I think the hardest thing for me when I was going through infertility was when my girlfriends got pregnant. And it didn’t matter if they got pregnant after infertility either. I wanted to be happy for them – but mostly I felt like I was losing a friend. The gulf between my childless world and the world of pregnancy and pre-school just seemed insurmountable.
If my friend was someone that I was sharing my infertility journey with, I was losing someone to cry with. And she was now in the place that I longed for. These are difficult feelings to express. They feel selfish, and small – and I often felt selfish and small when I was feeling them. Sure, I wanted to be thrilled for my friend – but mostly I died a little inside. Let’s face it – my friend’s life was about to radically change with the birth of a baby – and I was still doing cycles of IVF. But my friend’s were precious to me, and I had to figure out how to cope. Eventually I figured out a few tips to survive the ups and downs of lives going in different directions.
1) Allow Space
There was a time when my best friend Lisa and I would just leave phone messages and texts for each other on our phones! We want to keep in touch, and express our love for each other – but we really couldn’t do more than that. So that is what we did and it worked until our lives changed again – and we could share more deeply in each other’s lives again.
2) Schedule Time Away Girl Friend Retreats
Plan for time away with each other that does not include husbands, partners, family building schedules and kids. Leave behind the stuff that can trigger either one of you – and connect around the things that you love to share with each other.
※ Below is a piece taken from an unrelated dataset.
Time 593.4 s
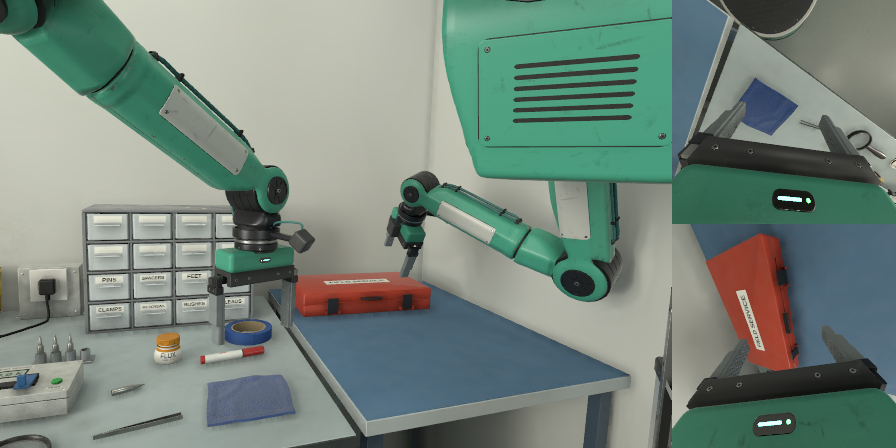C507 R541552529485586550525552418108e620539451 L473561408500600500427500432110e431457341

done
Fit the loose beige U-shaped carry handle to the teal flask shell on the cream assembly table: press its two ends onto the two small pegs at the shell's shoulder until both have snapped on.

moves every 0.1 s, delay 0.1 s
3) Share Time in Each Others Lives When You Can
I now that it can feel hard to step into the world of fertility when you feel like you are on the outside. But your friend’s new role as a mother is huge for her. Find a day when you are feeling like you can handle to step into her world, and share her joy. You can also invite her into your work or social life – in a way that she might not be able to usually participate in because of young children. You could also invite her to support you by going to a doctor’s visit or support group.
My friend Lisa and I have been friends for almost 45 years. We went through almost everything together: school, marriage, work, infertility, pregnancy and parenting. There were time when we gave each other a lot of space and there were times when we talked every day. Just keep the love shining in. Lives change a lot – and friendships really can last forever and even survive infertility.